Remove bad UTF-8 from comments
The LLVM tool clangd, a language server based on Clang, was triggering assertions on some of the comments inside iso8859_1.hpp, specifically starting at this line. Evidently some parts are not valid UTF-8, and whether this can be handled by a compiler is implementation-dependent.
A workaround has gone into clangd, but since the value is unprintable anyway (and to avoid future compatibility issues) maybe it would be worth scrubbing the comments.
A more detailed description of the issue is on the LLVM Phabricator.
Evidently some parts are not valid UTF-8
It is been the second time within a month or so when someone assumes UTF-8 as the encoding of source files. While it is understandable, it is not correct.
whether this can be handled by a compiler is implementation-dependent.
Not really. The mapping is implementation-defined, the handling must be the same as \u of that character in a string literal: http://www.eel.is/c++draft/lex.phases#1.1
I have an idea that we need to leave this as-is since it makes tools better at handling encoding issues.

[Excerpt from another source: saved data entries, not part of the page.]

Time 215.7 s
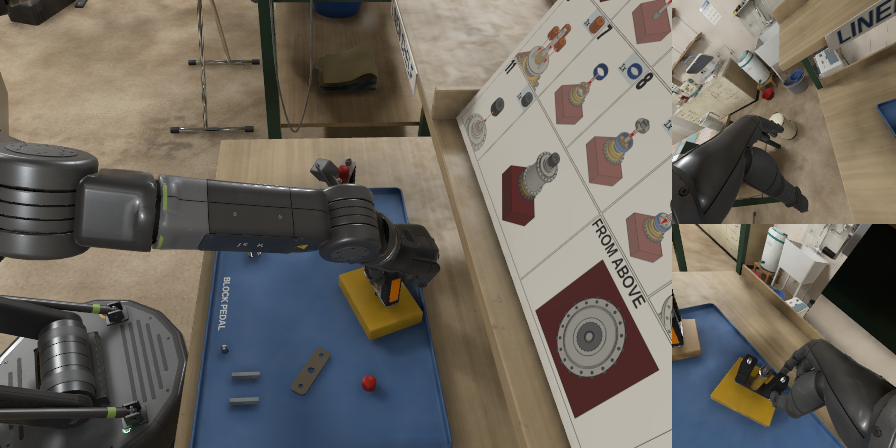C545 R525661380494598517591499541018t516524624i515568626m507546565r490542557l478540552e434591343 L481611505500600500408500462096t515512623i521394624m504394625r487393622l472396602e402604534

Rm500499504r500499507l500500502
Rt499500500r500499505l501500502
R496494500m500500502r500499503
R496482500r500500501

The LLVM people understand this more than I do :) I'll let them reply, if they want.
Hi, clang/clangd/llvm person here. Agreed that tools guessing about encodings are liable to get them wrong, and calling this "bad UTF-8" may be putting the blame at the wrong level.
However, this is still a source file that most compilers and other tools (even the github code viewer and your own website!) don't parse correctly, and it's not because they're all dumb and need to get better at handling encoding issues - it's because there's no defined way for your header to signal that it's using ISO-8859-1. So there's technically nothing invalid about this header (since the standard doesn't speak to that), but it doesn't/can't work with real tools and there are principled ways to do so, why not fix it?
FWIW, clang only supports UTF-8 input, and gcc supports some options that don't work well here:
- the
-finput-encodingflag. Well, this affects the whole TU, and you're providing a header, so this only works if you want to constrain all downstream projects to using ISO-8859-1 as well - the current locale if it implies an encoding. Again, no way to restrict this to the header, do you package different versions of this header for different locales?
- by default, parse as utf-8 What do you think compilers/tools should be doing instead?
If you care about making this work, the reasonably-portable options I'm aware of:
- use ASCII only - obviously this will work everywhere
- use UTF-8 with BOM - this is unambiguous, clang and gcc will parse as UTF-8 regardless of locale. BOMs are ugly though and simpler tools might choke.
- use UTF-8 without BOM: I guess GCC will get columns wrong in some locales. Clang and clang-based tools will be fine. Anything else written in the last 15 years by someone who knew what they were doing will be fine.
FWIW our workaround is to log something like "iso8859_1.hpp has an unknown encoding" and letting find-refs etc jump to the wrong place. I care quite a lot about this stuff (I'm rambling about encoding late at night for some reason) and don't think this is something we can reasonably try to solve on our side. "makes tools better at handling encoding issues" seems pretty implausible, but best of luck to you either way.
In light of this, I think it makes sense to just use UTF-8. It seems there are no tools capable in handling encoding.
It seems there are no tools capable in handling encoding.
Even if the tools were capable, how would you expect to pass that knowledge to them? That one file has a non-standard encoding? It'd be extra work for everyone, and for what reason?